Covid Fallout on Fast-Track Projects: Some coping better than others
Annual allocations for four of the seven ADP-funded first-track projects have either increased or remained the same, a sign that those are coping well with the pandemic fallout.
Allocations for the three other projects, including that of the Padma bridge and the Rooppur nuclear power plant, have been slashed significantly in the government's revised annual development programme (ADP).
Padma Bridge Rail Link Project, which made headlines recently after its Chinese contractor alleged fund crisis, got around 50 percent more than the original allocation for the current fiscal year.
The National Economic Council, presided over by Prime Minister Sheikh Hasina, yesterday approved the revised ADP.
Apart from the rail link project, allocations for the Matarbari 1,200MW coal-fired power plant and the Payra Deep-sea Port have been increased.
The allocation for the Mass Rapid Transit Line-6 (MRT-6), under which the country's first ever metro rail is being built, remained the same, according to documents.
Apart from the Padma bridge and the Rooppur power plant projects, the allocation for Chattogram-Cox's Bazar Rail Line was also reduced.
The eighth fast-track project, Rampal Power Plan, is not being funded by the ADP.
Most of the projects are running behind schedule largely due to uncertainty over funding, the Gulshan cafe attack in 2016, complexity over designs, planning, and land acquisition.
When the project got momentum after most of the complexities were addressed, the pandemic slowed down work. Work on most projects remained almost halted for several months last year.
Various studies show that the country's GDP would increase by 3 to 4 percent when all these projects are complete.
ADP REVISION
Bangladesh Railway (BR) is implementing the Padma Bridge Rail Link Project to connect the capital to Jashore with a 169km rail line over the under-construction Padma bridge at a cost of Tk 39,246 crore.
China Railway Group Ltd, the contractor for the biggest project of BR, issued a press statement on February 24 alleging that it had not been paid for work done in the last seven months and this was slowing down project implementation.
The contractor claimed that the government owes it $400 million and the payment delay rendered it unable to buy sufficient construction materials and pay subcontractors and suppliers timely.
The project authorities itself told a railway meeting on February 9 that they were facing fund problems. They sought Tk 1,801.14 crore from the ADP on November 25 but did not get it as of February 9, read BR documents.
According to the revised ADP documents, the annual allocation for the project was Tk 3,684.36 crore but it has been revised to Tk 5,454.86 crore.
Contacted, Project Director Golam Fakhruddin Ahmed Chowdhury said the revised allocation would help them overcome the situation.
"Actually, we wanted to speed up the project work.

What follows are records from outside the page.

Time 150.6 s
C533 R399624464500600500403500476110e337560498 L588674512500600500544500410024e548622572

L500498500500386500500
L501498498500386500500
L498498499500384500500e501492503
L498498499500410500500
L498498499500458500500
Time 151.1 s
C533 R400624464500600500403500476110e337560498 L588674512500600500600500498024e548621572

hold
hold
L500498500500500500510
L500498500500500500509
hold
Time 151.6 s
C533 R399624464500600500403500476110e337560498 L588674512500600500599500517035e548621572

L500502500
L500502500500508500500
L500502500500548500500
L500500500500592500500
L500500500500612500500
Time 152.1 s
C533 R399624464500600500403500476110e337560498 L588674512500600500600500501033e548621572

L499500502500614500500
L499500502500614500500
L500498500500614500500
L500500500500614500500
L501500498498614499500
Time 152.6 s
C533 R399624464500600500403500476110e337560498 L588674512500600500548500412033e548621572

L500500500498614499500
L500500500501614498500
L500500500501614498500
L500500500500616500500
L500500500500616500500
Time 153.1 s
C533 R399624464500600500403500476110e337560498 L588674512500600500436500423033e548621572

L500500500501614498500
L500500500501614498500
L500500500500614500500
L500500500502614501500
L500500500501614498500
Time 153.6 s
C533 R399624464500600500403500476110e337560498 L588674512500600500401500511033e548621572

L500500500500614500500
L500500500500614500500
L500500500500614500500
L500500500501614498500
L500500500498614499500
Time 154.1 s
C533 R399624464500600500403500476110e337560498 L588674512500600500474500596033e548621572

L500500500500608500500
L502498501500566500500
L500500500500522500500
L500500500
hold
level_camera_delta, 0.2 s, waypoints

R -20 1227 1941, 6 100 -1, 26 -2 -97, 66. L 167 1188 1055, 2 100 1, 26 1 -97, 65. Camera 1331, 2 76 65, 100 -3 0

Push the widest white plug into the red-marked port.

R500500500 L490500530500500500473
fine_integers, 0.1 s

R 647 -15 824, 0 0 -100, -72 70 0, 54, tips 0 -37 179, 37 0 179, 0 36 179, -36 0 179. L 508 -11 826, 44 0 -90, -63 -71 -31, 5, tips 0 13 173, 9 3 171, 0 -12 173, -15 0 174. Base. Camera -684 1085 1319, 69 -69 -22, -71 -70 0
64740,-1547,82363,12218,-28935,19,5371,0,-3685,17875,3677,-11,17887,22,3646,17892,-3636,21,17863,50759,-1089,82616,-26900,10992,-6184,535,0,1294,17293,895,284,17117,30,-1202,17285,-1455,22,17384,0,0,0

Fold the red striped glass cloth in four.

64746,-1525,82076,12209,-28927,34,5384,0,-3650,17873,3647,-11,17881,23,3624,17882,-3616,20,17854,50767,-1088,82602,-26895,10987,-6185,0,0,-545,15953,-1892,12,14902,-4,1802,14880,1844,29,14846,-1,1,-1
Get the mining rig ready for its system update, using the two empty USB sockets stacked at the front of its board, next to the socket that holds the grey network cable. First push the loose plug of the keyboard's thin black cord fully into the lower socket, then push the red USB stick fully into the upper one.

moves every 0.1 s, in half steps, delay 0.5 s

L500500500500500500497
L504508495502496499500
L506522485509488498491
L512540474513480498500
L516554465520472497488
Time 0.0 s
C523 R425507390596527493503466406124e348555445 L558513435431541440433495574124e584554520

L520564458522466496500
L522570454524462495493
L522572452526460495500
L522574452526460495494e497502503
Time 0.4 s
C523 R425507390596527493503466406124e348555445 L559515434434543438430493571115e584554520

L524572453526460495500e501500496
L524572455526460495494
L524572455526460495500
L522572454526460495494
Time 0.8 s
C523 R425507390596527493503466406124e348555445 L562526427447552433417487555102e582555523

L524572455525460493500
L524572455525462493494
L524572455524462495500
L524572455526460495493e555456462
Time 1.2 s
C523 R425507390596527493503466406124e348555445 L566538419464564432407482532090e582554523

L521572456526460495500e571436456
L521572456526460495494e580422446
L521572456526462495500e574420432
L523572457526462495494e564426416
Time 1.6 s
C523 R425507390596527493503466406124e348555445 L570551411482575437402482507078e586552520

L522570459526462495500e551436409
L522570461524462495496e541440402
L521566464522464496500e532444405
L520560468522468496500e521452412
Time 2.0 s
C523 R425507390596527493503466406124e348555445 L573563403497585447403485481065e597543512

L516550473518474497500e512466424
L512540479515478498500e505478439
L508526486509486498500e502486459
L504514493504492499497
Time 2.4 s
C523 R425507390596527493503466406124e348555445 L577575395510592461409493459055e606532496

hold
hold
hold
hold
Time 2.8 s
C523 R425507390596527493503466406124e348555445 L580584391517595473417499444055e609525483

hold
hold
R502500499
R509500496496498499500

So we need more allocation," he said.
Padma Bridge Rail Link project witnessed 37.39 percent overall progress until January.
The Tk 35,984 crore Matarbari power plant is scheduled to be completed by 2023. The original ADP allocation of Tk 3,672 crore for the project was revised to Tk 4,200 crore.
Another project that got additional allocation is the Payra Deep-sea Port project. The original allocation for the project this fiscal year was Tk 700 crore but it would now get Tk 1,151.67 crore.
After the first revision, the project cost rose to Tk 4,516.75 crore and completion deadline was re-fixed to June 2023, one and half years more than the original.
While approving the revision on February 16, the PM directed Payra Port Authority (PPA), the implementing agency, to prepare a detailed work plan involving the government's development agenda.
Allocation for the 2,400MW Rooppur Nuclear Power Plant, the biggest single project which is worth Tk 1,13,092 crore, witnessed significant reduction.
The project would now get Tk 10,166.78 crore this fiscal, which is Tk 5,524.35 crore less than the original allocation.
The power plant project made 34.34 percent progress until December last year.
Annual allocation for Padma bridge reduced to Tk 2,099.93 crore. The original allocation was Tk 5,000 crore.
Apart from the pandemic, the much-hyped project faced huge challenge due to strong currents in the Padma river. No span could not be installed for around four months due to this, officials said.
However, installation of the all spans were completed in December last year and the bridge is expected to be opened to the public in June next year.
The overall implementation progress of the project is 84 percent as of January.
Allocation for the Chattagram-Cox's Bazar rail line project was cut to Tk 990 crore from the original Tk 1,500 crore.
Project work suffered delays due to the pandemic, that's why the funds could not be utilised, a project official said.
The project has seen 49 percent progress as of January.
The MRT-6, an elevated metro rail from Uttara third phase to Motijheel, saw 56.94 percent overall progress made as of January.
Annual allocation for the project, Tk 5542.83 crore, remained unchanged.